Approved. @vvolam since we are introducing reboot_gracefully we need to call this from the reboot script as well
That's right. So, both shutdown and reboot paths are covered. I will raise it as a bug next week, once I have all PRs merged |
prev_reboot_time.txt is now exclusively written by module_base.py at command invocation time (reboot/set_admin_state), ensuring a single source of truth and eliminating the race window between DPU power-off and chassisd's poll detection. Depends-On: sonic-net/sonic-platform-common#680 Signed-off-by: Vasundhara Volam <vvolam@microsoft.com>
|
@vvolam I think we should pause merging #680 until the overall reboot-cause design across #680, #771, and sonic-utilities#4571 is aligned. The current SmartSwitch design intentionally latches/persists reboot-cause context when the DPU transitions from known non-Offline → Offline, because the DPU may be dead or unreachable afterward. #680 by itself looks reasonable for the config-reload race.

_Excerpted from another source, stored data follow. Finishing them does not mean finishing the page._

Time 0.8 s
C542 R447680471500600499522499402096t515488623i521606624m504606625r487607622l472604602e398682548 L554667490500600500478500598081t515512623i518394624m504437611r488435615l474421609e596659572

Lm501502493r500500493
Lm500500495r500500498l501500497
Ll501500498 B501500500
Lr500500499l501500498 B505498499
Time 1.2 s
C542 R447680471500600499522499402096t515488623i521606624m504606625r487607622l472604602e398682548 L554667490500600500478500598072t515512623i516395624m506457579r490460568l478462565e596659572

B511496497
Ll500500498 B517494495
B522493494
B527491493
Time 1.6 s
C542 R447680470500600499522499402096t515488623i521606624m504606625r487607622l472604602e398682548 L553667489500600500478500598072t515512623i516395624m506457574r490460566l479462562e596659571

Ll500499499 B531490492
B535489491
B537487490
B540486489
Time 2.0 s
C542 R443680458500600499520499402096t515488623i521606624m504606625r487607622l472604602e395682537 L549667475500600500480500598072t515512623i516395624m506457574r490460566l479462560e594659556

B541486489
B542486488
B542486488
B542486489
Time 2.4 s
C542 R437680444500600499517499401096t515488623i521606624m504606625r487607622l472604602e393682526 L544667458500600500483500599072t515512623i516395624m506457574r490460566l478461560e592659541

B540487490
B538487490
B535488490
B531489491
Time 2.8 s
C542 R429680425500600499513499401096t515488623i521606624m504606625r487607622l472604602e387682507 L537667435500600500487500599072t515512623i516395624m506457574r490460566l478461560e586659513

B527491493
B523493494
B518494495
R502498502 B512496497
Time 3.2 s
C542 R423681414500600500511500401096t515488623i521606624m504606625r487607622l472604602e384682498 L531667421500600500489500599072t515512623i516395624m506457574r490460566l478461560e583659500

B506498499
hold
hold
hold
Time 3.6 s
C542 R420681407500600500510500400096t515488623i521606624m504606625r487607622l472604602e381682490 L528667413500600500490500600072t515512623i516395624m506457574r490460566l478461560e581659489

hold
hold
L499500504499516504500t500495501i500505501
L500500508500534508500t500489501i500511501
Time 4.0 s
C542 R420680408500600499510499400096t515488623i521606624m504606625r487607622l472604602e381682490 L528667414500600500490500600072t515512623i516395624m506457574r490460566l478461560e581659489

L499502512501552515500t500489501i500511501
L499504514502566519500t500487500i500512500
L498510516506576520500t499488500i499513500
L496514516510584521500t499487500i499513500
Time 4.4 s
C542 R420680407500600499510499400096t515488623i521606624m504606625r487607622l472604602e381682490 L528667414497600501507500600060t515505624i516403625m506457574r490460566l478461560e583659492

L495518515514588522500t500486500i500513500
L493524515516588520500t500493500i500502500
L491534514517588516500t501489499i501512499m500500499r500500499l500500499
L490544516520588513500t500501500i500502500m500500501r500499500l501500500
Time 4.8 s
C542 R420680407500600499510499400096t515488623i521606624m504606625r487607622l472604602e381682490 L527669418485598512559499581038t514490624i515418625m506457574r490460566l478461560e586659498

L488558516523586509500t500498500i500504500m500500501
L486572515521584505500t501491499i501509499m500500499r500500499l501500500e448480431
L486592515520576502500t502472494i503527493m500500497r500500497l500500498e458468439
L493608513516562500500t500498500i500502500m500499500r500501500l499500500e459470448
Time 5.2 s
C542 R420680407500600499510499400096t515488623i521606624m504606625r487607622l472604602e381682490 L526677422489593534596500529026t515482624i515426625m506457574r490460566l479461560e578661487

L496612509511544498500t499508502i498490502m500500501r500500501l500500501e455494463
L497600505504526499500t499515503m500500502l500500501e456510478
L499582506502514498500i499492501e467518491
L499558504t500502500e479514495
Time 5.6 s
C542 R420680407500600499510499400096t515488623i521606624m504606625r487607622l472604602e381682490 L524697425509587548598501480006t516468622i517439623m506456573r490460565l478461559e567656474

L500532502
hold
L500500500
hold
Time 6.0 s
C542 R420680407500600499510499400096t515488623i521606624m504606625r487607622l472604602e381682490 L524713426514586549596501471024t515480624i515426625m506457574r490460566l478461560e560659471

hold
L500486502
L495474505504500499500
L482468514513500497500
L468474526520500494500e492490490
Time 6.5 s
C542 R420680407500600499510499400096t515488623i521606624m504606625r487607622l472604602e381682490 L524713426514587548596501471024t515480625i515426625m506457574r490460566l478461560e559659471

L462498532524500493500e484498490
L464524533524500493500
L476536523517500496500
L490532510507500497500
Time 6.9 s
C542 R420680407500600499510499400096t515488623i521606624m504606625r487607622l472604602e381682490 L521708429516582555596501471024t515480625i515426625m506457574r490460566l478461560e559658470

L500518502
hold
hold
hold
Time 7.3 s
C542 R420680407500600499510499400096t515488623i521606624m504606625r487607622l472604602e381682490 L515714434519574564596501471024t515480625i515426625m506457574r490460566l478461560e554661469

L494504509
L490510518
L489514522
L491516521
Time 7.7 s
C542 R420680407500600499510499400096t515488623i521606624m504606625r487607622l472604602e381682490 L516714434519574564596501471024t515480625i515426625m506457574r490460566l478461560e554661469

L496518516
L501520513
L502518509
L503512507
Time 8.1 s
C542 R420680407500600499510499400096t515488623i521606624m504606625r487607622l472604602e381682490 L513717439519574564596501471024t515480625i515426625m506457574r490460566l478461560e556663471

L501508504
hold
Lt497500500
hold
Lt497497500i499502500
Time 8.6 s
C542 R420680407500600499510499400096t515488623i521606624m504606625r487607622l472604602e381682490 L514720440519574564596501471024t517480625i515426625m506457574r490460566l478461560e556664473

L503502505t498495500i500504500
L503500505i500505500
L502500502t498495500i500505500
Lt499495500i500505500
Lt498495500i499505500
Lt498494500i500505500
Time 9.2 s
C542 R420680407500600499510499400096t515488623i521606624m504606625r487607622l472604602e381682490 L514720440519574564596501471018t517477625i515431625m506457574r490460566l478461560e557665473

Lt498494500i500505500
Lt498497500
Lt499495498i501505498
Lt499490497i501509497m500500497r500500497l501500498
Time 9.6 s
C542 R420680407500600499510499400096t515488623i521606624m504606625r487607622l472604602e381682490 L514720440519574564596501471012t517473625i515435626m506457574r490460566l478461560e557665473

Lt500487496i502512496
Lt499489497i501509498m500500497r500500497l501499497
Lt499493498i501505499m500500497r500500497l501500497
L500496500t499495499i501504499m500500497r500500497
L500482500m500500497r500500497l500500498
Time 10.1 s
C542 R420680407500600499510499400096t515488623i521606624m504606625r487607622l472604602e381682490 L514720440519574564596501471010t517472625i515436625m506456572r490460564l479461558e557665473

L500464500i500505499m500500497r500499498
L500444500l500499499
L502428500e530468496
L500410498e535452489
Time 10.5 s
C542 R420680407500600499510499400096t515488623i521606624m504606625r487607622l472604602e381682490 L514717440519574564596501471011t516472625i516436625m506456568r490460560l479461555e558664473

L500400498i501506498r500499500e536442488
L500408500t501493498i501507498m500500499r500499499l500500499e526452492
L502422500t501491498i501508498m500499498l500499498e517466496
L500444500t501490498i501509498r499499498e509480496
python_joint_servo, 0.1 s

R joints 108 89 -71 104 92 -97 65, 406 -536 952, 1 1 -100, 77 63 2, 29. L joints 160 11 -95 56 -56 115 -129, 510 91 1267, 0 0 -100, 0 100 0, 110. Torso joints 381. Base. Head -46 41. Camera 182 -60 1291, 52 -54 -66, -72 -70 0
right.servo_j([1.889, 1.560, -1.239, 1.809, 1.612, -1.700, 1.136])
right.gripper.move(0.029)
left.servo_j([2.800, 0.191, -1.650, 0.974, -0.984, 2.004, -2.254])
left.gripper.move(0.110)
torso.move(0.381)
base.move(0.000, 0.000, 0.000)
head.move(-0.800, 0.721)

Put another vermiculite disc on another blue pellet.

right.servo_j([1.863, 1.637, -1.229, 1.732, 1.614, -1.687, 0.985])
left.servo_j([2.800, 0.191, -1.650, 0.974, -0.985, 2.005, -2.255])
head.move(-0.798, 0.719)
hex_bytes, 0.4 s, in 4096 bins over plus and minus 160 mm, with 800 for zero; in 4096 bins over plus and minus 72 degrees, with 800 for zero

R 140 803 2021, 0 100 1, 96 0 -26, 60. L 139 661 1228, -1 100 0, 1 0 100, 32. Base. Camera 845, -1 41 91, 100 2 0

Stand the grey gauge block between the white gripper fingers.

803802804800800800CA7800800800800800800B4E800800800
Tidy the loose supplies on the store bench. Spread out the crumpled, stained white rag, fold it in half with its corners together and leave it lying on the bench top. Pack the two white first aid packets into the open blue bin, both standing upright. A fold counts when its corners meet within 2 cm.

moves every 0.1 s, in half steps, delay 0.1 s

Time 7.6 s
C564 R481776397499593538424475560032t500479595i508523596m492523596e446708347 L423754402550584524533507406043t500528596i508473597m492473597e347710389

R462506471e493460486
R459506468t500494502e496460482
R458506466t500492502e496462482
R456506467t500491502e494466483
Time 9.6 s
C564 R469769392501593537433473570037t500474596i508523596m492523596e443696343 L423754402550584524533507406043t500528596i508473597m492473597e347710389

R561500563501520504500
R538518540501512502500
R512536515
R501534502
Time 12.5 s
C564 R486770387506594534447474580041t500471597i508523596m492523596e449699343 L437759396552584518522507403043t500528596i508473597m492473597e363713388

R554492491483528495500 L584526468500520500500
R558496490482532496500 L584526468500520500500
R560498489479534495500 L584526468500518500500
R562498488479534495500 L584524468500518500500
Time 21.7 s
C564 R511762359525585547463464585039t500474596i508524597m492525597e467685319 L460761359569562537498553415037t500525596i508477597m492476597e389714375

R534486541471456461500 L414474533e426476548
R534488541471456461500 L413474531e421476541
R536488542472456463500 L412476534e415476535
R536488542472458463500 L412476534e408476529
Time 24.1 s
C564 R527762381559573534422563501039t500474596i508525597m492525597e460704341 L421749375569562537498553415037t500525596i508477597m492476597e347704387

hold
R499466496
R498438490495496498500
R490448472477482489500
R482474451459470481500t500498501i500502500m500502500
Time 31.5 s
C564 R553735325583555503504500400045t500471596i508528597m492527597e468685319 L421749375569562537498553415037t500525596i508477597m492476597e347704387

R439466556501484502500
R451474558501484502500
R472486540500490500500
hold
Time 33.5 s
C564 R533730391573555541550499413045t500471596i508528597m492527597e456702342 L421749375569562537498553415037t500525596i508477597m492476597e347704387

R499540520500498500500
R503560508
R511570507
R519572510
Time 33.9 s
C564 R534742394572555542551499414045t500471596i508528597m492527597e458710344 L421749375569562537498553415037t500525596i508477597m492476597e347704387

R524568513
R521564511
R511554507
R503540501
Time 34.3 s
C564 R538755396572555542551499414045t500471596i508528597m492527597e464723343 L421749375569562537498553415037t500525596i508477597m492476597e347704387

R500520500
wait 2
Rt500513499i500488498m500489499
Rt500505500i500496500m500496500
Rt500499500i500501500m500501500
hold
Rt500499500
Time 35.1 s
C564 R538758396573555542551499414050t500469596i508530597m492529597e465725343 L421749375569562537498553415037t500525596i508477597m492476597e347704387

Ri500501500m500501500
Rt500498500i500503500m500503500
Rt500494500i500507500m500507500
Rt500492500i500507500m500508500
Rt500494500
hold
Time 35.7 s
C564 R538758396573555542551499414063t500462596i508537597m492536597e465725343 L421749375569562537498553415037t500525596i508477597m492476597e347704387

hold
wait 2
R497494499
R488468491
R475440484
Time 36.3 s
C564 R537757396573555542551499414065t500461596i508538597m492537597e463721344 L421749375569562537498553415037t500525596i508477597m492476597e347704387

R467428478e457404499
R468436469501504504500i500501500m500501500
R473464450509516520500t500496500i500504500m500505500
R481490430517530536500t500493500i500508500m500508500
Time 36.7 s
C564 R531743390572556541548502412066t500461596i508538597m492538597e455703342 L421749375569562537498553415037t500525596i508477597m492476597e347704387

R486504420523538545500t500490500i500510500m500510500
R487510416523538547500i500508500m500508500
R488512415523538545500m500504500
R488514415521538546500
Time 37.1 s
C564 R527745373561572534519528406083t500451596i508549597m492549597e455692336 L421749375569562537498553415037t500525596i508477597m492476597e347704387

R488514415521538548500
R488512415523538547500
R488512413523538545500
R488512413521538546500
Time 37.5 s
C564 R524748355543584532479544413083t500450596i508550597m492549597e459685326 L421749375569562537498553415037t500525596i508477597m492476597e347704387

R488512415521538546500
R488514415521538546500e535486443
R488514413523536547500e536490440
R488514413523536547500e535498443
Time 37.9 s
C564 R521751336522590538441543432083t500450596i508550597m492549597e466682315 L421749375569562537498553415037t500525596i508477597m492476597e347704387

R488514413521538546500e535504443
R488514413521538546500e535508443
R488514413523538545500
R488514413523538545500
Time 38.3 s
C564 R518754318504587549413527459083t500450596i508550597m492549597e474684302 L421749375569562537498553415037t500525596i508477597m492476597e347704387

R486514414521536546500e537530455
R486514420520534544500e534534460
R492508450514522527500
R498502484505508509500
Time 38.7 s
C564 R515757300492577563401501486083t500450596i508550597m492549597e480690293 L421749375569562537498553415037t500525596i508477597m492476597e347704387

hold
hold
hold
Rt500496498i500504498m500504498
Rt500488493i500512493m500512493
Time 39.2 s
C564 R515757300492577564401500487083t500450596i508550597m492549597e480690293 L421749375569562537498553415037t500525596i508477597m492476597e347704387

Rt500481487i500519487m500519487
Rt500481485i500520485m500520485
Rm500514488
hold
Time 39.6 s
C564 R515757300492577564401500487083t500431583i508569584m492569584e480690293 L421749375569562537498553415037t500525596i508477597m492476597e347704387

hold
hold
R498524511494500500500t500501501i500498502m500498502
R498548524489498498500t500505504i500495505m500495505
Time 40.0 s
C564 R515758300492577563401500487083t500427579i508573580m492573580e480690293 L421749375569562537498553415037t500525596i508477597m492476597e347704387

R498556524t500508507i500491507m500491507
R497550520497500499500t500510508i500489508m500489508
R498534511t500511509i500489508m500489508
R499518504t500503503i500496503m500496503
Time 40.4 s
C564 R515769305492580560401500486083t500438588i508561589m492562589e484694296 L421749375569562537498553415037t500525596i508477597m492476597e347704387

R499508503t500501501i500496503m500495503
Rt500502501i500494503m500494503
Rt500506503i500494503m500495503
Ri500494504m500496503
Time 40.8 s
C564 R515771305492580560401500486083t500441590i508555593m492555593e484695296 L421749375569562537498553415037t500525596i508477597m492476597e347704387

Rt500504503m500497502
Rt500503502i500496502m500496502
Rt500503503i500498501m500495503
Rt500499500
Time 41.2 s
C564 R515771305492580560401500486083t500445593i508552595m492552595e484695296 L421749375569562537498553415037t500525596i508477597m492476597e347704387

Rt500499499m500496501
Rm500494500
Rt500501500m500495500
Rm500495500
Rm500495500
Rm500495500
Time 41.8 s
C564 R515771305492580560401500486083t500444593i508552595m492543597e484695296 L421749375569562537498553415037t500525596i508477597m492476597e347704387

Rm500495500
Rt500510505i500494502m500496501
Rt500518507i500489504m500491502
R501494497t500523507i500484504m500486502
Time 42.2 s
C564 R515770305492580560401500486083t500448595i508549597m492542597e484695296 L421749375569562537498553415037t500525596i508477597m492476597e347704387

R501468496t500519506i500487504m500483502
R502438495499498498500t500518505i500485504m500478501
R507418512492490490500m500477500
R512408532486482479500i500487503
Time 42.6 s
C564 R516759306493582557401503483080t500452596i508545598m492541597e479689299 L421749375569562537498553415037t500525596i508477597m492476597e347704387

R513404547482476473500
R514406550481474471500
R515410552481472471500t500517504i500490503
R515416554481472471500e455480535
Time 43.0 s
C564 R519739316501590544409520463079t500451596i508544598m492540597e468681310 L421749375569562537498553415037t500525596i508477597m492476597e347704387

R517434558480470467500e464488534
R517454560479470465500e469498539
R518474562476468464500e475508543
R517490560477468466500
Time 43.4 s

But together with #771, the design shifts toward command-time tracking and post-online reconciliation, while removing chassisd as the fallback writer. That only covers command-initiated reboot/shutdown flows and does not holistically address spontaneous crash, kernel panic, dead/unreachable DPU, or cases where the DPU never comes back online. Also, replacing only chassisd with the #771 version on a working 202511 image already caused reboot -d DPUx failures in our testing, which suggests the current direction is changing active SmartSwitch reboot semantics, not just fixing a corner case. IMO we should:
|
Description
Write
prev_reboot_time.txtfrommodule_base.pywhenreboot()orset_admin_state(down)is issued, rather than relying solely on chassisd to write it when it detects the Online→Offline transition.Changes:
_record_dpu_reboot_time()helper toModuleBasethat writes the current UTC timestamp to/host/reboot-cause/module/{module}/prev_reboot_time.txtreboot_gracefully(reboot_type)wrapper that records the reboot time then callsreboot()_record_dpu_reboot_time()inset_admin_state_gracefully(up=False)at the start of the down pathFixes: sonic-net/sonic-buildimage#24275
Motivation and Context
There is a race condition in the current DPU reboot-cause persistence flow: if
config reloadis issued shortly afterreboot -d DPUX, chassisd restarts before it can detect the Online→Offline transition and writeprev_reboot_time.txt. When chassisd comes back, it sees EMPTY→Offline and has no reboot time to compare against, potentially losing the reboot event.By writing
prev_reboot_time.txtat the moment the user issues the reboot/shutdown command (inmodule_base), the timestamp is already persisted before any race can occur. Chassisd's existing write during Online→Offline detection is preserved as a fallback for spontaneous DPU crashes (not user-initiated).Related PRs: sonic-net/sonic-platform-daemons#771
sonic-net/sonic-utilities#4571
How Has This Been Tested?
Unit tests — all 5 new test cases pass:
test_record_dpu_reboot_time_success— verifies file creation and formattest_record_dpu_reboot_time_failure— verifies graceful error handlingtest_reboot_gracefully_records_time_then_reboots— verifies wrapper calls both methodstest_reboot_gracefully_still_reboots_on_time_record_failure— verifies reboot proceeds on time-write failuretest_set_admin_state_gracefully_down_records_time— verifies admin-down calls_record_dpu_reboot_timetest_set_admin_state_gracefully_up_does_not_record_time— verifies admin-up does NOT record timeExisting
module_base_test.pytests updated to patch_record_dpu_reboot_timein down-path tests — all continue to pass.Additional Information (Optional)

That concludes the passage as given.